By making more ads, marketers increase the likelihood that consumers will respond to one they see by downloading an app or buying a product. "I can find winners much faster," said Rao. "The more shots on the goal I have, the easier it is for me to come up with a winning ad."
Hatch, which makes devices that help people sleep, used generative AI to create a campaign targeting three different personas who might care about their sleeping habits—a biohacker, a wellness enthusiast, and a stressed professional. Hatch's agency, Monks, used Google's Gemini and its own internal AI tools to quickly identify these three personas, said Monks' executive vice president of digital media, Brittany Blanchard. Previously, to identify the best potential target customer, Monks would have had to spend hours with focus groups to figure out what types of consumers would be most interested in Hatch's devices, she said.
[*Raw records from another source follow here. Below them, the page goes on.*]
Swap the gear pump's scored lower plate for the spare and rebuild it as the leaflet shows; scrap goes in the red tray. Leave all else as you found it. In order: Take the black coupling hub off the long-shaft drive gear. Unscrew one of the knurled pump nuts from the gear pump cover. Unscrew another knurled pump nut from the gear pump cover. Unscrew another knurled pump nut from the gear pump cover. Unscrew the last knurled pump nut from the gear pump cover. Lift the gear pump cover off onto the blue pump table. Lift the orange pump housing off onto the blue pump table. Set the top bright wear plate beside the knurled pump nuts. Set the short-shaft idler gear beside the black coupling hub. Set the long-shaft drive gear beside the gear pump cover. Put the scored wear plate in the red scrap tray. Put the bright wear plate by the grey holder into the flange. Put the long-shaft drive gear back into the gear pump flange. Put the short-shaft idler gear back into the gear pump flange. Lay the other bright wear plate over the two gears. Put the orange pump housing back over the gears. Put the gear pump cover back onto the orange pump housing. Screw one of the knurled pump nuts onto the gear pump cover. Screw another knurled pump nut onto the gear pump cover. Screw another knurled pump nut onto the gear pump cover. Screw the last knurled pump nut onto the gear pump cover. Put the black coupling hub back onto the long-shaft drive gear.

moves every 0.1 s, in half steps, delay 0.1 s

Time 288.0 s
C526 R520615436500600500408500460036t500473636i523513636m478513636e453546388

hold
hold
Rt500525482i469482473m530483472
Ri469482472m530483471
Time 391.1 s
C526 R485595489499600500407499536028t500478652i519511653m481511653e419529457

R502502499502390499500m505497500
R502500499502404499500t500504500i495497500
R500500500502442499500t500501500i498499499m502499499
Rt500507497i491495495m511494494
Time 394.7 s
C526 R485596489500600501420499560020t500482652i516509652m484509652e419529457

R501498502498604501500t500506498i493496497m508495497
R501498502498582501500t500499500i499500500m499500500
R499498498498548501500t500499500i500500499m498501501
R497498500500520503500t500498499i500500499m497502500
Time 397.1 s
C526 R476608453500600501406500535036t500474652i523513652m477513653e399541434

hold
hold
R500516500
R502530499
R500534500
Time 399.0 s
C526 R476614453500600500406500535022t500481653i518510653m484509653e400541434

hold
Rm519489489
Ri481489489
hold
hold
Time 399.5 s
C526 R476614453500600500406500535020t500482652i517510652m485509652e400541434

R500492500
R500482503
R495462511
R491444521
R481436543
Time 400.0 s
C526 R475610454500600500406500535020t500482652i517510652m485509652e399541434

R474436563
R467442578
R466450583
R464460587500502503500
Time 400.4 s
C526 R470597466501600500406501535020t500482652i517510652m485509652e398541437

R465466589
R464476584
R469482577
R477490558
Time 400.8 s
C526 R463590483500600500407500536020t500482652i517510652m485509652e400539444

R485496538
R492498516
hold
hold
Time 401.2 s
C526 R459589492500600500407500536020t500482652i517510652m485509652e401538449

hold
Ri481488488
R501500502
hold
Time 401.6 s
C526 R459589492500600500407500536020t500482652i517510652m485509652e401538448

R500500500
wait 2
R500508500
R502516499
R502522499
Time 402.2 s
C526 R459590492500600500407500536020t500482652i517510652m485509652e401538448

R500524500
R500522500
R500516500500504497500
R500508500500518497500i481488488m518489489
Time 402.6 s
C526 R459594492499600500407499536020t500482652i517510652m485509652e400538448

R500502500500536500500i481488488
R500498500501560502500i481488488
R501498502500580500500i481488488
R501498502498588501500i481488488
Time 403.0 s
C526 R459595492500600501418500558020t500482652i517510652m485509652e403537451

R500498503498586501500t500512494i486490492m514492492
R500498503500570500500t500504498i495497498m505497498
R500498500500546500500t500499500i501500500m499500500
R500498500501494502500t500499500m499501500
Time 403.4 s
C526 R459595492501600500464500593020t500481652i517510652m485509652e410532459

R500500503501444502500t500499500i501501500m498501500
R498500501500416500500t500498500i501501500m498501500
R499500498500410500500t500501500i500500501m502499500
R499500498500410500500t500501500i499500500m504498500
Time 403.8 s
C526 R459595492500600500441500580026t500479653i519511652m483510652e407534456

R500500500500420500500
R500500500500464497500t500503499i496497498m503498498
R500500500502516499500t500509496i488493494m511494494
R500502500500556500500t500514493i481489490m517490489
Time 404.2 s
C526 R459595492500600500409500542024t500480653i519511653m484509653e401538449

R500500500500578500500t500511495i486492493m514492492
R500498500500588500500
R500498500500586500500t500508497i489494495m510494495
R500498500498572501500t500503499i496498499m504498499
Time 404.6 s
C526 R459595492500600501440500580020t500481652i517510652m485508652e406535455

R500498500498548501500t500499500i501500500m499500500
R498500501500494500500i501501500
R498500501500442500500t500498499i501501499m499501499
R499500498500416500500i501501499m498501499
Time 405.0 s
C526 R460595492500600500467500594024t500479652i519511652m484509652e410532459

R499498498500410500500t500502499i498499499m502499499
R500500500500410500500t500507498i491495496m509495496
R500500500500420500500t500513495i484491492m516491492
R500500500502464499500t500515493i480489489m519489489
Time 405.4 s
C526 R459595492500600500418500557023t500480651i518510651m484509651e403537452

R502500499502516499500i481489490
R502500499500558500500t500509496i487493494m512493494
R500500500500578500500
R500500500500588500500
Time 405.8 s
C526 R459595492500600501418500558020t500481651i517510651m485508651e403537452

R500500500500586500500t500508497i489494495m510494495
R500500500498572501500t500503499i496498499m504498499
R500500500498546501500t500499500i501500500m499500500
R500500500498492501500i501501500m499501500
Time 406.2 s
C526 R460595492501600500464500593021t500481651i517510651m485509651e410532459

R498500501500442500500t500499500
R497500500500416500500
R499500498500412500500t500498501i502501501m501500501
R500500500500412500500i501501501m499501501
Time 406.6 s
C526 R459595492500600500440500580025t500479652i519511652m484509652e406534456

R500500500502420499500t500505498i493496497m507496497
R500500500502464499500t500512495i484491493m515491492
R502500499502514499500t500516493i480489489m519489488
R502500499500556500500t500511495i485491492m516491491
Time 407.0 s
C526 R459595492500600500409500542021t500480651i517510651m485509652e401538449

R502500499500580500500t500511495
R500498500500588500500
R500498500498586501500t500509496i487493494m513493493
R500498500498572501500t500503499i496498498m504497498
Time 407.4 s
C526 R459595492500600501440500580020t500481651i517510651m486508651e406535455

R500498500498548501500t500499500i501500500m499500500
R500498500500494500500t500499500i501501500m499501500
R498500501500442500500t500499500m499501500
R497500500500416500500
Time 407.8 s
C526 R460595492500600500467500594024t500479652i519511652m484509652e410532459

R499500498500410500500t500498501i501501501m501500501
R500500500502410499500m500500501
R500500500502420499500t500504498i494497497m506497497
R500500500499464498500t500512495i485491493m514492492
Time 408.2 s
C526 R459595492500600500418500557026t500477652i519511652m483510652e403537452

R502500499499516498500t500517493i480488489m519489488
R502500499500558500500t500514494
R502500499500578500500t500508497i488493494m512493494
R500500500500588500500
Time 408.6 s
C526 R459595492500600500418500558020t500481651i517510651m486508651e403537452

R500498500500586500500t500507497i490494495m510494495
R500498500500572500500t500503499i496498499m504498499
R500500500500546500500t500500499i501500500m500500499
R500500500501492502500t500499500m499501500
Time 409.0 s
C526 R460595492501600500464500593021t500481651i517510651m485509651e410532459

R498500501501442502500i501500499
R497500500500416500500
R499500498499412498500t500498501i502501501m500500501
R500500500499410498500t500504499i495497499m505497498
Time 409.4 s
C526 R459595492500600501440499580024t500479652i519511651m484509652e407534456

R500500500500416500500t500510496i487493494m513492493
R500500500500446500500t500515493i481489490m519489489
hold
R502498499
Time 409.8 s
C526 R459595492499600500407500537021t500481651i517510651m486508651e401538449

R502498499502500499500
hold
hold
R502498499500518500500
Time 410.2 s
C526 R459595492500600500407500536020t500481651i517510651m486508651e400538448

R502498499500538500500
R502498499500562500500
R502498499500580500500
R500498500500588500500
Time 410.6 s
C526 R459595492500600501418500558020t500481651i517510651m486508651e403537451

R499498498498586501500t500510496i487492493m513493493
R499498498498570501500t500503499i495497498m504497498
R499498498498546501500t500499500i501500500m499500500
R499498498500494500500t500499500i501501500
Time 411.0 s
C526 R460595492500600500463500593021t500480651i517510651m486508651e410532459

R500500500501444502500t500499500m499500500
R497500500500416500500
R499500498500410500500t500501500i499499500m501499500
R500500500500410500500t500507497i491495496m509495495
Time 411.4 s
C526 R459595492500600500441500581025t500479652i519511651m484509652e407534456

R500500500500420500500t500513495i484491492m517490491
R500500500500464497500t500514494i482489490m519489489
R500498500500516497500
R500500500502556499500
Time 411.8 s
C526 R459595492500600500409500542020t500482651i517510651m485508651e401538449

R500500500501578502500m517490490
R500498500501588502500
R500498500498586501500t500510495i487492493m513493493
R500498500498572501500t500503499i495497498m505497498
Once Monks came up with the personas, it used Gemini and an AI tool it had developed to make more than 60 different ad variations to appeal to those individuals. For the biohacker, for instance, an ad might talk about how Hatch can improve someone's sleep score. For the professional, the ad could call out how Hatch makes you more alert for a big presentation in the morning.
Blanchard said using generative AI cut in half the time required to make the campaign from 12 to six weeks. Advertisers often judge the success of a campaign partly on how much it ends up costing to get someone to buy something. For this campaign, the advertising cost per Hatch device purchased was 31% lower than similar campaigns Hatch ran that did not use the generative AI strategy, Blanchard said.
Having enough versions of an ad to appeal to very specific audiences works better if there is also technology to target them. Apple and government regulation have over the past several years made it harder for advertisers to target individuals. But both Google and Meta have introduced new technologies to identify the right consumers when data is more scarce. Those tools are particularly effective with the abundance of personalized images and text that generative AI can create, Blanchard said.
"The way we used to target and get really specific is simply not possible anymore," she said. "The platforms have gotten much smarter with the signals that they're able to target. Creative variety and volume, plus the AI-powered campaign delivery, [works]."